Just about every word processor can save in RTF (Rich Text Format), which supports most of the features folks actually use in a word processor, and it’s readable in absolutely everything. You just have to remember one extra step when you “save as…”.

It’s weird because none of the autocorrect options include anything about periods and semicolons. Are you sure it hadn’t been changed on the original save, not when you renamed it?

Hmmm, it certainly sounds like the grammer/spelling check went wrong but it shouldn’t have run and it shouldn’t change anything without user intervention.
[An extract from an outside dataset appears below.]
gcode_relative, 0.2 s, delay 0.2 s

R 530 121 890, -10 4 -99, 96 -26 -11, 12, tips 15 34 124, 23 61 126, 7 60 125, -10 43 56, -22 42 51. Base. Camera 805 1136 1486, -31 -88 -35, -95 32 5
I’d mock up a document (or take a section of the old one) correct the semicolons and try loading/saving it again and see if it does the same thing.
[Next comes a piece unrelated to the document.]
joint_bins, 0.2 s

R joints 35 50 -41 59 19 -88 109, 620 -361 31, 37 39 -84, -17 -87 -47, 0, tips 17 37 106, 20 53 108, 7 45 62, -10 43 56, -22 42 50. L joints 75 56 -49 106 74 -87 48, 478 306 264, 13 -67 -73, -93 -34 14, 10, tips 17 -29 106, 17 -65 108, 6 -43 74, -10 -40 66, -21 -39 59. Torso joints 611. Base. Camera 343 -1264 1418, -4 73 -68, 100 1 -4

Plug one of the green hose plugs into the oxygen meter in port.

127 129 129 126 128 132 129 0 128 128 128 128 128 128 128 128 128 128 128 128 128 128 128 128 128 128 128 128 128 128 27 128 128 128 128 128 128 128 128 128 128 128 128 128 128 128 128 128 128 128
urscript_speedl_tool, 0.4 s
If not then it’s an odd word glitch, maybe something screwy in the document. If it’s screwing up everything then it’s a word setting or macro that’s set to run on load or save. Is this your computer? Should there be anything strange on it?

I’d run a decent virus checker on the computer as well although I’ve never heard of specific behaviour there are older viruses that randomly trash documents in a similar fashion.
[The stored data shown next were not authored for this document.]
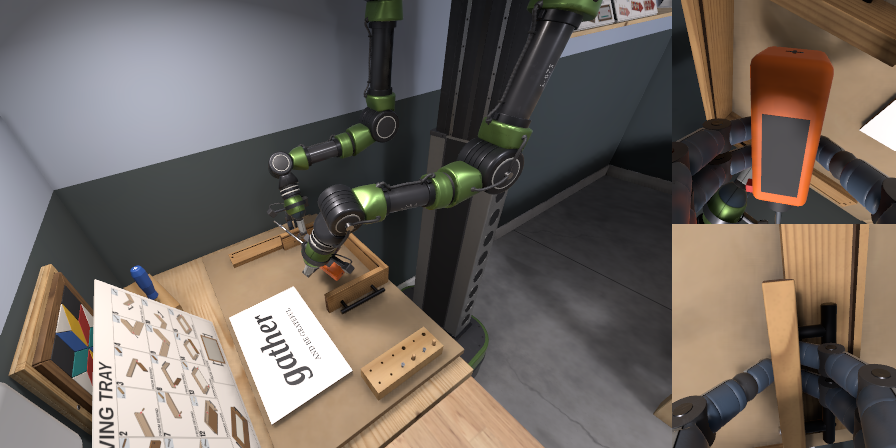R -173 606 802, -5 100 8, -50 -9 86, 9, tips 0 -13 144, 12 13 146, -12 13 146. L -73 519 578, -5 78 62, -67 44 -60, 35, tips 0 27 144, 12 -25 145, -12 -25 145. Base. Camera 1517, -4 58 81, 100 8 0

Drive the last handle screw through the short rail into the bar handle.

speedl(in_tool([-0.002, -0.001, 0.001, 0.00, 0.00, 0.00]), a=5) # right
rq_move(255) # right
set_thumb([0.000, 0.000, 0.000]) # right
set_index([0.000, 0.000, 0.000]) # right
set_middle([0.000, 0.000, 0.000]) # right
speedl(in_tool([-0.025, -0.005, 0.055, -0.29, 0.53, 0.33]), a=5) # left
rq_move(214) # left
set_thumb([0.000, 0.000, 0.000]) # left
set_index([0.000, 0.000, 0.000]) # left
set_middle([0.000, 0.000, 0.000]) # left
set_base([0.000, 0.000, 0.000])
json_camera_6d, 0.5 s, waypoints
And for what it’s worth I’ve had no serious problems with day-to-day use of the newer versions of Word, older version were much much worse. It’s not ideal for everything but it’s not bad. On the other hand OpenOffice is perfectly usable too. They’re designed for a task and they’ll pretend to do a lot of complex stuff, which is when you switch to LaTeX or FrameMaker (or similar) for the complex stuff but they’re both too heavy duty for day-to-day stuff.

SD

The beat goes on…

Seems to be just a onetime glitch. I’ve changed names of much bigger files before and I’ve tried again minutes ago as suggested by SpaceDog. No problems at all. My antivirus checkers are all updated.

Thanks everyone

OpenOffice Writer? It’s a piece of crap. It’s nowhere near the quality of MS Word. I’ve never seen a document produced by any of the OO programs that actually looks nice. If you think you have problems now, just wait till you switch to OO Writer.

Try LaTeX. It looks pretty complicated, but it’s very easy to use once you get the basics down and your finished documents look amazing. If you’re on Windows, try MiXTeX and download an evaluation copy of WinEdt.

LaTeX, a copy of emacs (or Xemacs) and you’re all set. Most standard LaTeX installations will include a copy of BiBTeX, LaTeX’s bibliography management software, and cross referencing is easy. Sure, its a steep learning curve to begin with, but once you know what you’re doing, its really easy, you don’t have to worry about Word’s stupid autocorrect and things like that, and like Dominic says, your documents look really good.